Objective: This study evaluated the in vitro efficacy of a commercially available aPDT system in eradication of the periopathogens Porphyromonas gingivalis, Fusobacterium nucleatum, and Aggregatibacter actinomycetemcomitans in both planktonic and biofilm cultures.
Background data: Antimicrobial photodynamic therapy (aPDT) is an effective antibacterial approach in vitro; however, few data are available regarding effective light-energy parameters.
Materials and methods: Planktonic and biofilm cultures of periopathogens were exposed to a methylene blue-based formulation and irradiated with a 670-nm nonthermal diode laser. Energy doses were varied from 2.3 to 9.4 J/cm(2) through adjustments in illumination time and a constant power density. Controls consisted of no treatment, light only, and photosensitizer only. Temperature changes were recorded in experimental samples before and after illumination.

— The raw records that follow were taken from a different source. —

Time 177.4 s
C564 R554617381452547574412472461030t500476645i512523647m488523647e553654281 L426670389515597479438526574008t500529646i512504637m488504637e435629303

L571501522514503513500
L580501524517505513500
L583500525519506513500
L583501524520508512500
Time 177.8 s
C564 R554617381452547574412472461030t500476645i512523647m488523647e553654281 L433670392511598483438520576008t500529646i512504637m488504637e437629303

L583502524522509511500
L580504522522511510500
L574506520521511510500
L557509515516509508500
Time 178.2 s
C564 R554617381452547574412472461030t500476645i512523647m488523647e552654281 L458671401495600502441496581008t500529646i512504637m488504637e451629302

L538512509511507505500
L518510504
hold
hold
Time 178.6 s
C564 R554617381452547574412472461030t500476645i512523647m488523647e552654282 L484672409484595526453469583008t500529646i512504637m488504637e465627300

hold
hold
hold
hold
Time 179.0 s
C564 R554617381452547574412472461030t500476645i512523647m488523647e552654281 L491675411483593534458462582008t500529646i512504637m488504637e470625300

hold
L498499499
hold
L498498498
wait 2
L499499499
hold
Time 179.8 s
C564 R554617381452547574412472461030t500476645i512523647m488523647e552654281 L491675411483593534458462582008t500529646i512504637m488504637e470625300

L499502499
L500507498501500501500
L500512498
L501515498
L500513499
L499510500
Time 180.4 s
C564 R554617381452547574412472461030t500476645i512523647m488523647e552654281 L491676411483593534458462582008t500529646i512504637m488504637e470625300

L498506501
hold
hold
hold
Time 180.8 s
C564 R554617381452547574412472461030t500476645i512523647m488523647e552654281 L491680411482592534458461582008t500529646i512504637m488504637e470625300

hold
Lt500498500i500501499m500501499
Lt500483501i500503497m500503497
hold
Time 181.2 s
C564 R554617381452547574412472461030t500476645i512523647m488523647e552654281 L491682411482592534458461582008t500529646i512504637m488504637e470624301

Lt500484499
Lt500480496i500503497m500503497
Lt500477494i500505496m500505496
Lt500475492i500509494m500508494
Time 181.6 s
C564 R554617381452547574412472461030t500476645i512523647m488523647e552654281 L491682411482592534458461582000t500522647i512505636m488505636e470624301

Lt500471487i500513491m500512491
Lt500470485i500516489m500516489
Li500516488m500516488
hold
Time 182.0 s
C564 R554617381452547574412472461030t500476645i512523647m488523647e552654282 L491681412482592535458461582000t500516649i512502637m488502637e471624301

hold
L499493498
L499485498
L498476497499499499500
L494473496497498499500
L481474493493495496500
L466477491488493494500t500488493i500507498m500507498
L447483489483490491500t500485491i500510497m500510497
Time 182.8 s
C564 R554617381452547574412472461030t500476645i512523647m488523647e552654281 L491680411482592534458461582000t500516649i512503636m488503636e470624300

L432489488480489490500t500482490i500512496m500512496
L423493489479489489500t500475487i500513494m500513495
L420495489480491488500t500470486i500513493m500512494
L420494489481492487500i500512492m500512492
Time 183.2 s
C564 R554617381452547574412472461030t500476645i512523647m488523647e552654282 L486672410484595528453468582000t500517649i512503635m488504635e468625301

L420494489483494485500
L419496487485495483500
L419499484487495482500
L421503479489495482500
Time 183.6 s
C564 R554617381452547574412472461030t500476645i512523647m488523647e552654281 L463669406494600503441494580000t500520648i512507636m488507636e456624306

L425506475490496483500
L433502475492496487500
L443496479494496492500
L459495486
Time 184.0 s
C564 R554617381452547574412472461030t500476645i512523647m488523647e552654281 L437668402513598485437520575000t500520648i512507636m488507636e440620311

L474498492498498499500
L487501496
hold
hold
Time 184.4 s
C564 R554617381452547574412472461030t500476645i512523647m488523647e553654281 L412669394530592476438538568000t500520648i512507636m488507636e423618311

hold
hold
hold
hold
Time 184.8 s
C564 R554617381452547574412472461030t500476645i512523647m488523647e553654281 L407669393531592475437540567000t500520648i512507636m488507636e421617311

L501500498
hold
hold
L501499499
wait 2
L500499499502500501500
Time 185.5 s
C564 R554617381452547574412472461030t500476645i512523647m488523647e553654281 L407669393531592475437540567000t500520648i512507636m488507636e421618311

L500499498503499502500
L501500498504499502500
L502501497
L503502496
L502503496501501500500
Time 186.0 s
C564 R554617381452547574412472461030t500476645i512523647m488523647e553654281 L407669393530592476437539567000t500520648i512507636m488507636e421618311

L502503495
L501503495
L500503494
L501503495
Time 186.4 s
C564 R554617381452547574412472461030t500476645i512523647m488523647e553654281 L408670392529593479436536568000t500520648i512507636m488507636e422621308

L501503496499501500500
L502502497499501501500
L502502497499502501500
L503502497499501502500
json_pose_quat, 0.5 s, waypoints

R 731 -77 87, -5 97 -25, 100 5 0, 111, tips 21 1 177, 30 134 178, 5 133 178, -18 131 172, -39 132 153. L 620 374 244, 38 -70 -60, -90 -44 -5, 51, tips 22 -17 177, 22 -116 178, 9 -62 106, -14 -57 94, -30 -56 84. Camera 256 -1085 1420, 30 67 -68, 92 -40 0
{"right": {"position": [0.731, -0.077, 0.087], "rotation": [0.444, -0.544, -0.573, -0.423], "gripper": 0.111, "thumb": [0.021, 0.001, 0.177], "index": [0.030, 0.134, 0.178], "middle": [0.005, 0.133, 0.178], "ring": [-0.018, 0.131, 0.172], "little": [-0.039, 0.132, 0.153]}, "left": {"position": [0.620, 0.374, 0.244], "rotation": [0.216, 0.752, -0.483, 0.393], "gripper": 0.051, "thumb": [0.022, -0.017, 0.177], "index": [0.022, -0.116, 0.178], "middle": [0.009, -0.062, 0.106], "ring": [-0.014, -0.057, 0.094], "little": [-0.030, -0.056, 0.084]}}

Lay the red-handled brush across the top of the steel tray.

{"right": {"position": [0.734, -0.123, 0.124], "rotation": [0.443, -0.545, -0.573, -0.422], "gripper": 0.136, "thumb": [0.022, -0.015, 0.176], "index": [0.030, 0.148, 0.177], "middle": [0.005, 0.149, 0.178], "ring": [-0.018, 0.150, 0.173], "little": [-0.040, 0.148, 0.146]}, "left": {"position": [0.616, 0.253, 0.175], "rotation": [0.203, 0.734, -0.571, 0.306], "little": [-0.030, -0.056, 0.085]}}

Results: aPDT with an energy dose of 9.4 J/cm(2) was effective in eradicating P. gingivalis, F. nucleatum, and A. actinomycetemcomitans in biofilm and planktonic form. Reductions from control in planktonic cultures at this energy dose were 6.8 +/- 0.7, 5.2 +/- 0.6, and 1.9 +/- 0.6 log(10), respectively, whereas biofilm reductions were 4.5 +/- 1.2, 3.4 +/- 1.1, and 4.9 +/- 1.4 log(10). Decreasing the treatment time produced an energy dose-dependent killing effect in both models. Changes in sample temperature did not exceed 3 degrees C under these exposure parameters.
Conclusion: This study demonstrated that three important periopathogens are susceptible to aPDT-mediated killing, regardless of whether they are present in planktonic or biofilm form. Furthermore, a clear energy dose-dependence exists with this treatment that should to be taken into account when determining optimal treatment times in clinical application.